RBI: Great news for bank clients—what was the main ruling made by the RBI?
Demand for bank fixed deposits never goes away. Many banks are now providing competitive interest rates on fixed-rate deposits. But it’s likely that these high interest rates won’t go down. Tomorrow is the Reserve Bank of India (RBI) Monetary Policy Committee meeting. It was discussed in this meeting that the RBI will keep the current favourable terms for foreign direct investment (FDI) intact, with the repo rate remaining at 6.5%. On Friday, June 7, 2024, RBI Governor Shaktikanta Das will make public the conclusions made by the Monetary Policy Committee (MPC).
Contents
* RBI’s June 7 decision?
The outcomes exceeded expectations, even in spite of pressures in certain economic areas. For the eighth week in a row, the central bank therefore plans to maintain the repo rate at 6.6%. Senior Economist and Executive Director of DBS Bank, Radhika Rao, told ‘Economic Times’ that the RBI is likely to stick with its current course given the robust economic performance, 8% GDP growth, above-target inflation, and uncertainties around the direction of the US Federal Reserve.

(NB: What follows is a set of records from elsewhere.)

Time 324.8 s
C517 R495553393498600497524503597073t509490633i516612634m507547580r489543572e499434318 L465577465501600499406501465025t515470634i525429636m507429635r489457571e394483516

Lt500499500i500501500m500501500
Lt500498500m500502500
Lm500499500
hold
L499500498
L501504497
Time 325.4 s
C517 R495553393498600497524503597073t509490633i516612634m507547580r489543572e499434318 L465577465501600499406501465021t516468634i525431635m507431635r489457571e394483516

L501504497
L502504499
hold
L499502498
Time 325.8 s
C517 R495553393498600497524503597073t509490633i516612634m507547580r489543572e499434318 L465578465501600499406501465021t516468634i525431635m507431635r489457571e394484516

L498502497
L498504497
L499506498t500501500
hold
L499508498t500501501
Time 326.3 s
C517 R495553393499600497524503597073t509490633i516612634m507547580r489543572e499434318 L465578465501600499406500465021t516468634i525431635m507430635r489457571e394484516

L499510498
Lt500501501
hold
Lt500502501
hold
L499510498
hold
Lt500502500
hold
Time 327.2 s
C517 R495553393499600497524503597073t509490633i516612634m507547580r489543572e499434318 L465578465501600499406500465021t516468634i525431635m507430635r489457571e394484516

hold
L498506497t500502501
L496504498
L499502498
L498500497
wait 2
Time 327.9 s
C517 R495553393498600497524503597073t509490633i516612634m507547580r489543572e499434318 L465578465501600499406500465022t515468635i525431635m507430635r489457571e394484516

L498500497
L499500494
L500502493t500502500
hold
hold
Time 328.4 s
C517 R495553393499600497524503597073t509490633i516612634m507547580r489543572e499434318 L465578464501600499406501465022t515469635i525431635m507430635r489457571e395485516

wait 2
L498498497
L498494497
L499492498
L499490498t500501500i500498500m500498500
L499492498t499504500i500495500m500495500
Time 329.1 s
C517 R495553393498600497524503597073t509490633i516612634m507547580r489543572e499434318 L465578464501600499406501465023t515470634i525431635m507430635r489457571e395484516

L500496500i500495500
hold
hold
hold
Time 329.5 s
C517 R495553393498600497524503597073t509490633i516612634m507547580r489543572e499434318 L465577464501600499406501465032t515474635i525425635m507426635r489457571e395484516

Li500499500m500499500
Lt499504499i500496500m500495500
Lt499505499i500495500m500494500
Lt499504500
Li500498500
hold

The recently reported inflation data, according to ICRA Chief Economist Aditi Nair, further validates the current state of solid economic development. High food inflation is still a worry even when core inflation has decreased. The central bank keeps an eye on how the monsoon affects food prices.
The RBI Policy Preview Report indicates that the new government will probably unveil the budget the following month. The upcoming government budget will have an impact on future monetary policy, thus the RBI is also awaiting it. Future decisions made by the RBI will also be influenced by actions taken by the US Federal Reserve. Therefore, it is anticipated that the RBI will maintain its current position and retain the policy rate at the MPC meeting.
* Will FD rates stay high?
Fixed deposit rates are impacted by repo rates. According to Raghavendra Nath, MD of Lauderup Wealth Management, FD rates will stay steady for a few more months if the RBI keeps the present repo rate in place. It’s an excellent moment to invest in FDs, according to experts. The wisest course of action, according to Fisdom’s head of research Nirav Karkera, is to invest in long-term fixed deposits, which will provide higher rates for at least five years.
Will the RBI lower the repo rates?
Until the liquidity situation improves, banks are not expected to lower FD interest rates. Based on the present positions of the Federal Reserve and RBI, analysts predict that rate reductions will occur during the latter part of this fiscal year. When it comes to lowering FD rates, banks will wait for RBI guidance because the credit-to-deposit ratio is currently high. According to experts, the RBI would think about lowering MPC rates in the second part of the 2025 budget. The risks of food inflation and the outlook for US Federal Reserve policy will be clearer to the RBI by then.